O Ministério do Planejamento e Orçamento (MPO) confirmou, nesta quarta-feira (10), o valor que o piso salarial nacional deverá atingir em 2026: R$ 1.621, representando um acréscimo de R$ 103 sobre o montante vigente, de R$ 1.518. O novo patamar remuneratório entrará em vigor em janeiro, com reflexo nos pagamentos efetuados aos empregados em fevereiro.
O procedimento de correção monetária segue dois parâmetros estabelecidos:
Inflação: medida pelo Índice Nacional de Preços ao Consumidor (INPC) acumulada nos doze meses que antecedem novembro, conforme estipulação constitucional.
Aumento Real: com base no crescimento efetivo do Produto Interno Bruto (PIB) de dois anos anteriores. Para o ano de 2026, é considerado o PIB de 2024, que teve uma expansão de 3,4%.
Entretanto, uma legislação promulgada em dezembro pelo governo restringe o aumento real do salário básico a 2,5%, limite máximo imposto pela regra do arcabouço fiscal. Dessa forma, o ajuste será o resultado da soma entre a inflação de 4,4% (divulgada pelo Instituto Brasileiro de Geografia e Estatística - IBGE, nesta quarta-feira) e o ganho real limitado a 2,5%.
De acordo com o Departamento Intersindical de Estatística e Estudos Socioeconômicos (Dieese), o valor mínimo serve como referência para 59,9 milhões de indivíduos no país.
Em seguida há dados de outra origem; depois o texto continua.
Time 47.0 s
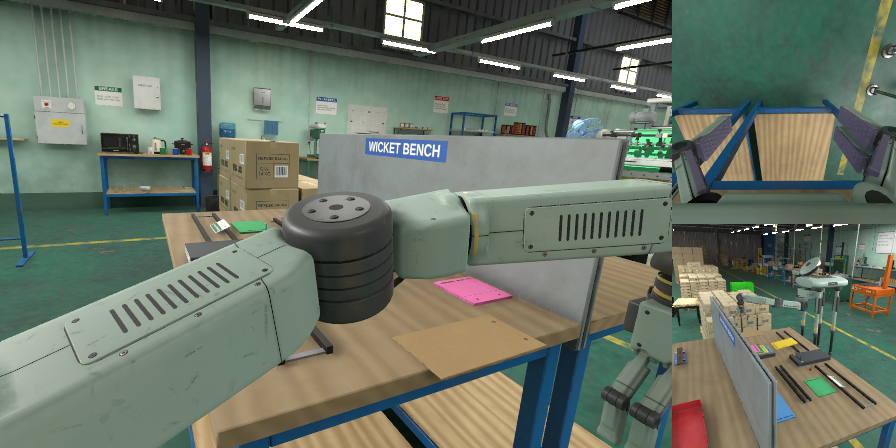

Esse contingente inclui trabalhadores formais, pensionistas e beneficiários de programas sociais, como o Benefício de Prestação Continuada (BPC). O valor também exerce influência sobre a média salarial brasileira e a capacidade geral de consumo da população.
A elevação do piso salarial tem um forte impacto nas despesas compulsórias federais. Por determinação legal, benefícios previdenciários, seguro-desemprego e abono salarial não podem ter um valor inferior ao salário mínimo.
Cada R$ 1 de aumento no piso salarial gera um efeito de R$ 420 milhões nas obrigações orçamentárias de 2026.
O incremento total de R$ 103 representa um custo extra estimado em R$ 43,2 bilhões para as contas públicas.
Com isso, o governo federal terá menos folga para efetuar gastos livres — aqueles que financiam políticas públicas e projetos de investimento — intensificando a pressão sobre o orçamento. Para evitar o crescimento da dívida pública, especialistas em economia sugerem desvincular os benefícios da Previdência Social do reajuste do salário mínimo, voltando a um modelo em que a correção se dá apenas pela inflação, como ocorreu durante a gestão de Jair Bolsonaro.
O Dieese calcula que, para assegurar condições de vida dignas, conforme preceitua a Constituição, o salário básico em novembro deveria ter sido de R$ 7.067,18, montante equivalente a 4,66 vezes o piso atual de R$ 1.518. O cálculo considera despesas cruciais com habitação, alimentação, saúde, ensino, locomoção, vestuário, entretenimento, higiene e seguridade social.